My current up to date theory as to what is causing the issues with sbt scripted tests failing in Windows is actually not the method for finding ports (although that should also be improved) but rather using the non conventional backlog size of 1. The reason why I don't think it has anything to do with the port selection method is that its the sbt client that is having its connection refused, not the server when binding the port (in other words the server is not having any issues opening a port even if its calculated by random number generation). This is also ontop of the fact that I have been unable at all to reproduce the windows-latest CI image failing with the proper way of finding a free port.

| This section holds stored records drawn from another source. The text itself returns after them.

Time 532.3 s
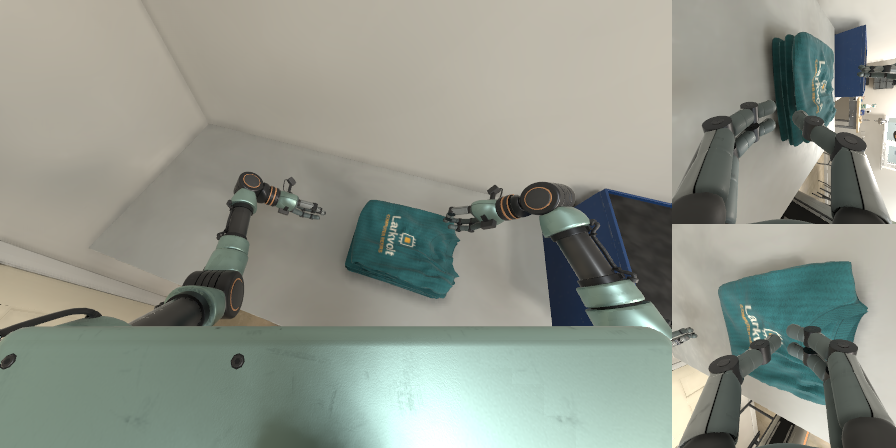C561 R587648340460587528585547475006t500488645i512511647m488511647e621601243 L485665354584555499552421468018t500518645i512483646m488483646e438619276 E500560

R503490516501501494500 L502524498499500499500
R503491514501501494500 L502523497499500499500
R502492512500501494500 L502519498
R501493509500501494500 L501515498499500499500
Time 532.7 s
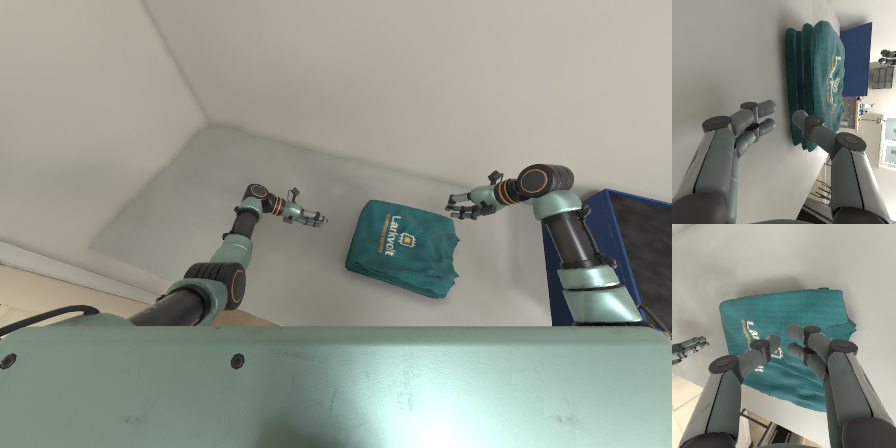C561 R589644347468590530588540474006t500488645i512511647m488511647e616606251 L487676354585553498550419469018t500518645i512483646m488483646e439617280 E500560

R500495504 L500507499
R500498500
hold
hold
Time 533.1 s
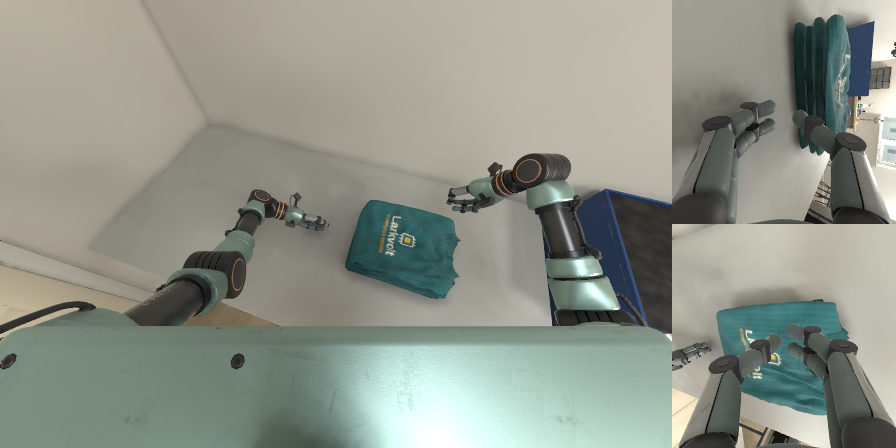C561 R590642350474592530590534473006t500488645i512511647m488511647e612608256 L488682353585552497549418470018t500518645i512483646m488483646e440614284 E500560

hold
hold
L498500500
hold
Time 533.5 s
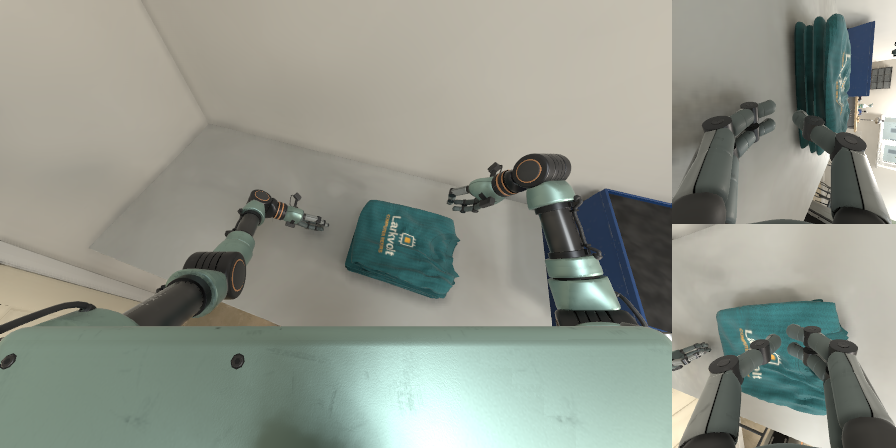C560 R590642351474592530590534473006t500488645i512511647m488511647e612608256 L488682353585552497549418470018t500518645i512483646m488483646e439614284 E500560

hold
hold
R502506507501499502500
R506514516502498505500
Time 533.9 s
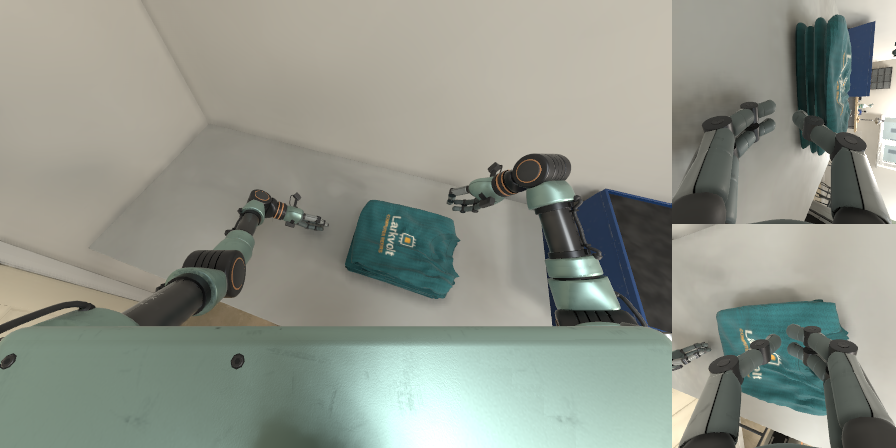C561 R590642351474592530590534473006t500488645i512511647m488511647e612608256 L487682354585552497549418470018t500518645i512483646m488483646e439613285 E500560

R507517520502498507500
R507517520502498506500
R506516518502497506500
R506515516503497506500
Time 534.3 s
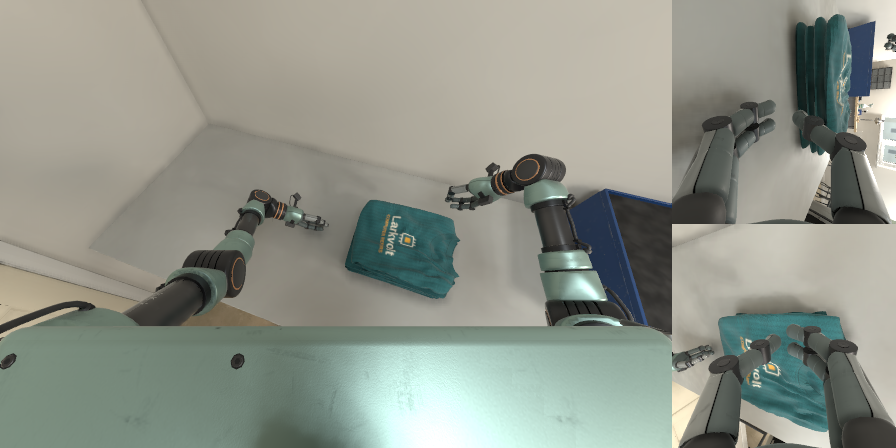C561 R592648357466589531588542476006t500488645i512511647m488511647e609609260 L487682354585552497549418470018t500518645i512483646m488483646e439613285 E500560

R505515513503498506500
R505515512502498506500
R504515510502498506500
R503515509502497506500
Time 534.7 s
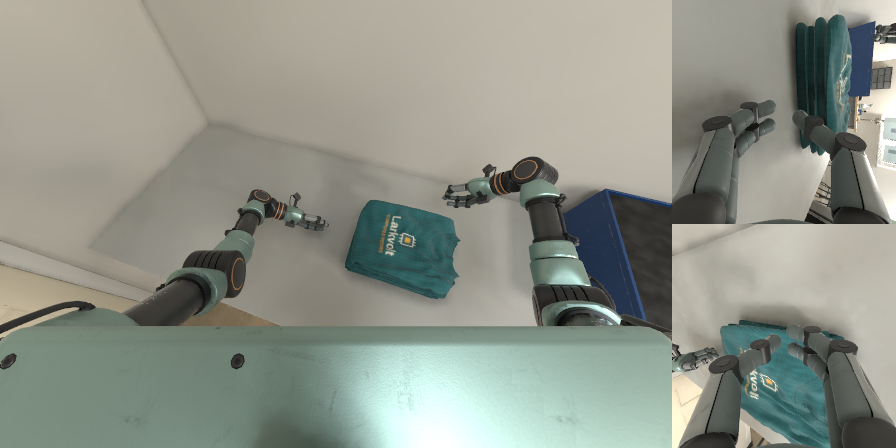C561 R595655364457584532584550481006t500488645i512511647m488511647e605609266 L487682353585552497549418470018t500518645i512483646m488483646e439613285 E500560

The reasoning behind my theory of it being related to backlog is that its behaviour is highly dependant on both the OS and how the OS is configured. Since the backlog is a queueing mechanism along with the fact some OS's can process requests faster than others, you can get differing behaviour (i.e. if something is processed faster than the next request). Normally with a high enough value (i.e. the default which is 50) this is a non issue in practice however with it currently being set to 1 essentially this is locking the server/client to only have one connection at a time, if there happens to be an extra connection made and the current one is not resolved then you get the java.net.ConnectException: Connection refused: connect from the client.

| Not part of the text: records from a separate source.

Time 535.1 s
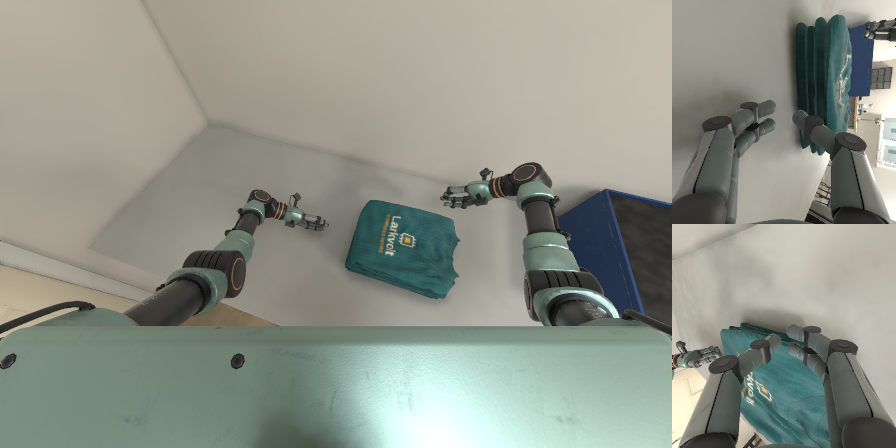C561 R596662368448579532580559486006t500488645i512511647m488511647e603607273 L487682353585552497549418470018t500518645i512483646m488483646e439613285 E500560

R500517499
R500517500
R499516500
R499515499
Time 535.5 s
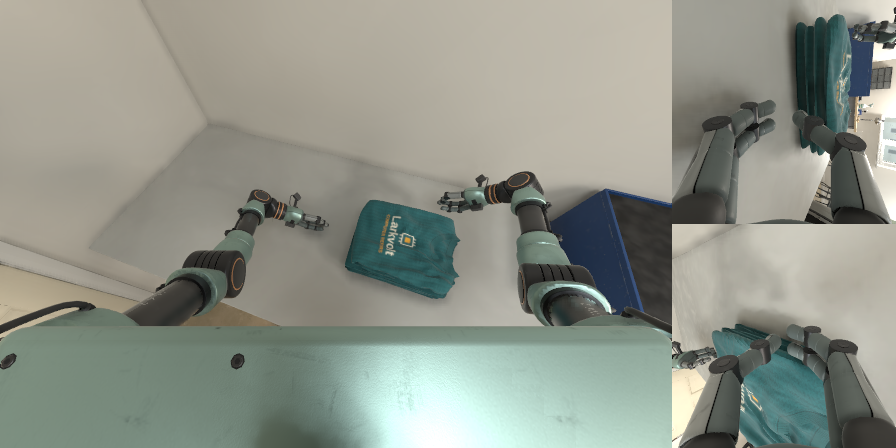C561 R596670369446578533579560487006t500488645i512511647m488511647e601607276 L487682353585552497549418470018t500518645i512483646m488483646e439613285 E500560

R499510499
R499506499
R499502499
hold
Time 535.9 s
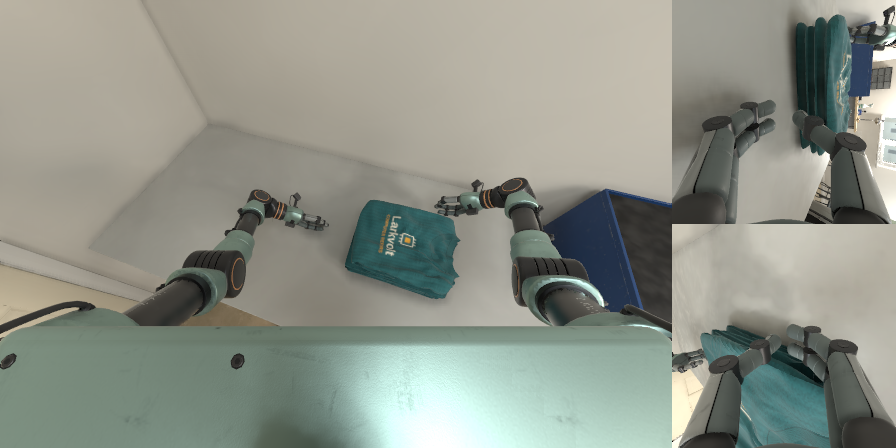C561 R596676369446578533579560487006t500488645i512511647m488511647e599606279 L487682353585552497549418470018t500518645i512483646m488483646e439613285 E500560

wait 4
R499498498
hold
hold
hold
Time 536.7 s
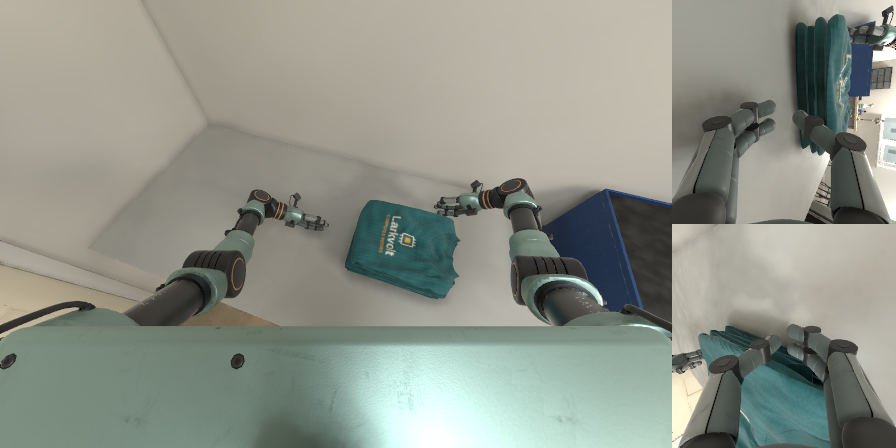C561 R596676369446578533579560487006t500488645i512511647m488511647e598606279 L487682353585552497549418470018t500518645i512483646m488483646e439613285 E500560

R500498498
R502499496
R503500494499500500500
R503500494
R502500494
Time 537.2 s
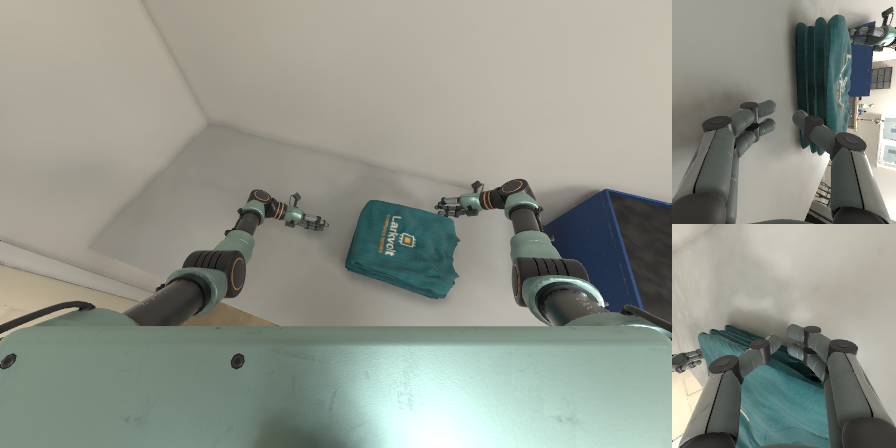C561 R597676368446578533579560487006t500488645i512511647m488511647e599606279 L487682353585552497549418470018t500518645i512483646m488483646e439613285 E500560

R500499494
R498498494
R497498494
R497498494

One of the differences between OS's which I have been able to deterministically confirm is that for a backlog value of x, Windows actually only is able to process x - 1 connections at once where as *nix systems can process x number of connections but ONLY for very low values of x (i.e. 1 which is what it is currently). This alone doesn't explain the scripted test failures because on my Windows desktop the sbt-github-actions scripted tests still pass however if we account for the fact that the windows-latest CI machines are much slower and/or they are configured differently plus the recursive createServer call filling up the backlog this can then explain why scripted tests are failing. So with all of this combined this is my currently most plausible explanation as to why the sbt scripted tests are just failing on windows-latest CI image, you can see the result of these findings at #7084.

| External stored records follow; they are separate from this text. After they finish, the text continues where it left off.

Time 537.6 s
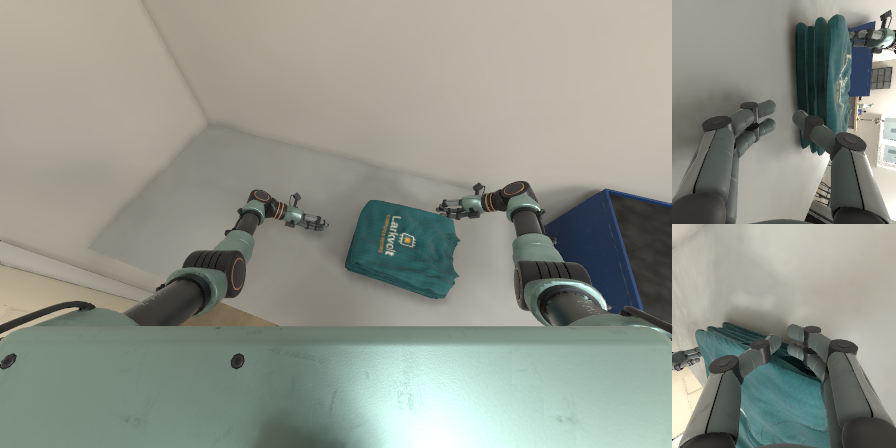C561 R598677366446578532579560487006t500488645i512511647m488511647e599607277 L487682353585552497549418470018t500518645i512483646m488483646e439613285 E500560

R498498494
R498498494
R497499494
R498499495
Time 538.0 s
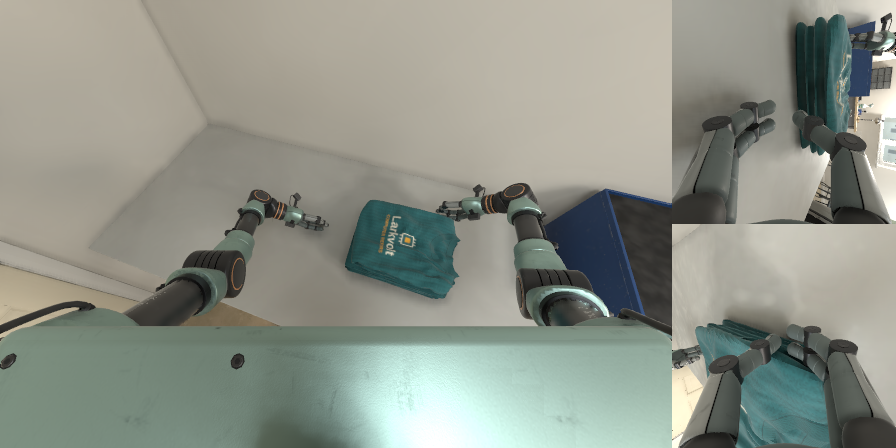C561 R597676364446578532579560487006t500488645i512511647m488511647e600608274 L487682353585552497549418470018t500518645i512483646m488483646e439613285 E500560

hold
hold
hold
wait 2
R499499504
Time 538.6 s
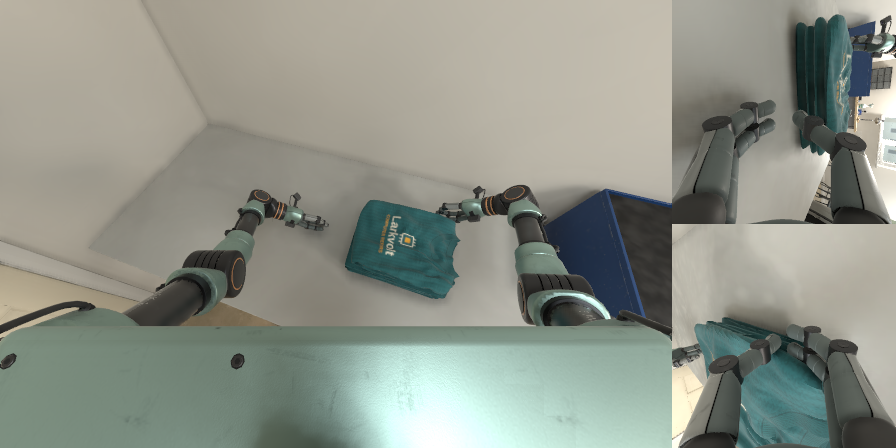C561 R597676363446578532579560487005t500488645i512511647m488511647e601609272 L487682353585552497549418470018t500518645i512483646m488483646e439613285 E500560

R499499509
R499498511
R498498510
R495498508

Unfortunately testing this conclusively is very hard, from what I can tell there aren't any scripted tests in this sbt project and making some sbt-plugin use a modified version of sbt to test in the windows-latest CI image is quite painful/annoying. Hence my current thinking is to set the backlog to the default value (which is 50) as its a very safe change, furthermore I checked the git log and I can't see any evidence of there being a rational reason as to why it was set to 1 in the first place (i.e. it was originally 1 and has never changed since so I think it was just an oversight). The easiest way to confirm this theory would be to make the backlog value configurable so that it can be configured in a project such as https://github.com/sbt/sbt-github-actions making the testing/verification easier however I presume that making the backlog value configurable can be regarded as excessive/overkill?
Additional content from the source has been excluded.